The Minister for Roads and Highways, Governs Kwame Agbodza, has criticized his predecessor, Francis Asenso-Boakye, over delays in the Suame Interchange project, pointing out what he called misplaced priorities during the previous administration.
Mr. Agbodza noted that the over $100 million spent on the National Cathedral by the NPP government could have funded at least half of the Suame Interchange project in Kumasi.
“More than $100 million went into the National Cathedral,” he stated, responding to Mr. Asenso-Boakye’s remarks about the redesign of the interchange. “With that amount, we could have completed half of the Suame Interchange, saving the people of the Ashanti Region from years of delays and inconvenience.”
He emphasized that the current redesign, which omits the fourth-tier bridge, is a practical response to new road developments, including the Kumasi Outer Ring Road under the Big Push Programme. “The construction of the outer ring road will reroute most traffic heading north from the city center, reducing the capacity needed at Suame,” he explained.
Additionally, Mr. Agbodza highlighted unresolved expropriation and compensation issues left by the previous administration, which made the original four-tier plan financially and logistically unfeasible. “The fourth-tier bridge would have impacted several commercial properties, the Suame Police Station, and parts of Garden City Mall land, with costs exceeding half of the initial budget,” he said.
The Minister urged the Minority to focus on practical solutions instead of politicizing infrastructure development. “Kumasi deserves the best, and this modification, along with ongoing complementary road projects, will create a modern, efficient road network for the city and the Ashanti Region,” he concluded.
On Monday, February 9, 2026, the Ashanti Caucus of the New Patriotic Party (NPP) in Parliament strongly criticized the government’s decision to scale down the Suame Interchange Project from its original four-tier design to a two-tier configuration, warning that the move will fail to resolve Kumasi’s traffic congestion and could lock the city into long-term transport challenges.
The Caucus described the move, justified by government on the basis of debt-related constraints and contractor drawdown challenges as technically flawed and inconsistent with sound urban transport planning.
At press conference, the Member of Parliament for Bantama and former Minister for Roads and Highways, Francis Asenso-Boakye, stressed that the interchange was deliberately designed as a four-tier, grade-separated system following extensive traffic modelling to address both current and future traffic volumes in Ghana’s second-largest city.

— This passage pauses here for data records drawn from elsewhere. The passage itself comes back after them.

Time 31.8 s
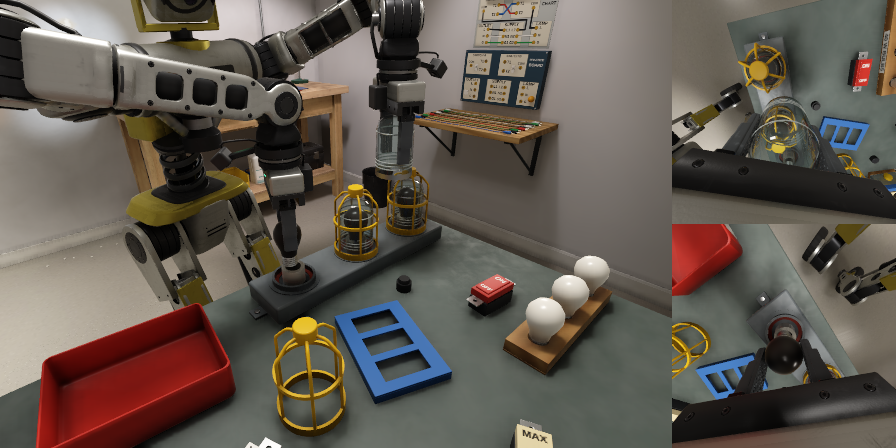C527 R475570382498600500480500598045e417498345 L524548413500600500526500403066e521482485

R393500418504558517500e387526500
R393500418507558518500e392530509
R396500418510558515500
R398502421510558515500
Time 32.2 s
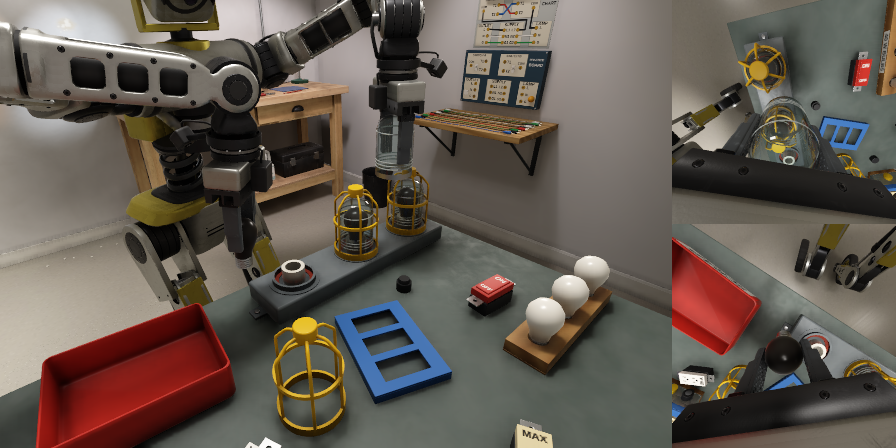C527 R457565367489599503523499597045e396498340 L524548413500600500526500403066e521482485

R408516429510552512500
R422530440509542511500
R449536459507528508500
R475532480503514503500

“The original design was not arbitrary. Every tier performs a specific traffic-separation function. Reducing it to two tiers fundamentally undermines the integrity of the entire system,” he warned.
The MPs noted that Kumasi is not only a regional capital but a critical national transport hub linking major north–south and east–west corridors. Persistent congestion across Suame, Krofrom, Bantama, Abrepo Junction, Anomangye, Magazine, Abusuakruwa, and the wider metropolis, they said, has already reached intolerable levels.